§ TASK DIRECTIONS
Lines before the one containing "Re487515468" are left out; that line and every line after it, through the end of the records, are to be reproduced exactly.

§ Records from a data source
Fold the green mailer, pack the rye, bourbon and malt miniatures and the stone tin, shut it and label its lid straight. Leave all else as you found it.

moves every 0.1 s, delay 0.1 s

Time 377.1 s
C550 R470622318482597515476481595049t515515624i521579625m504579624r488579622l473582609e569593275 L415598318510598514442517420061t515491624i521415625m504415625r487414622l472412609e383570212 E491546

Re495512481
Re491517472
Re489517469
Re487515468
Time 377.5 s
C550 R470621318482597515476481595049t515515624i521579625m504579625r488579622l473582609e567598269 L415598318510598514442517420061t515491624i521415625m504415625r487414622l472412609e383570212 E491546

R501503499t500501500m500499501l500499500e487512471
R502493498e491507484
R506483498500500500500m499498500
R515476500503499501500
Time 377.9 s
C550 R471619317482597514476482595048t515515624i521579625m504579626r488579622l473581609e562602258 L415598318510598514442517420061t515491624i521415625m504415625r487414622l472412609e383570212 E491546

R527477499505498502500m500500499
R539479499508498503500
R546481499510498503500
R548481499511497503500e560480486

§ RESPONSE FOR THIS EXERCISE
Re487515468
Time 377.5 s
C550 R470621318482597515476481595049t515515624i521579625m504579625r488579622l473582609e567598269 L415598318510598514442517420061t515491624i521415625m504415625r487414622l472412609e383570212 E491546

R501503499t500501500m500499501l500499500e487512471
R502493498e491507484
R506483498500500500500m499498500
R515476500503499501500
Time 377.9 s
C550 R471619317482597514476482595048t515515624i521579625m504579626r488579622l473581609e562602258 L415598318510598514442517420061t515491624i521415625m504415625r487414622l472412609e383570212 E491546

R527477499505498502500m500500499
R539479499508498503500
R546481499510498503500
R548481499511497503500e560480486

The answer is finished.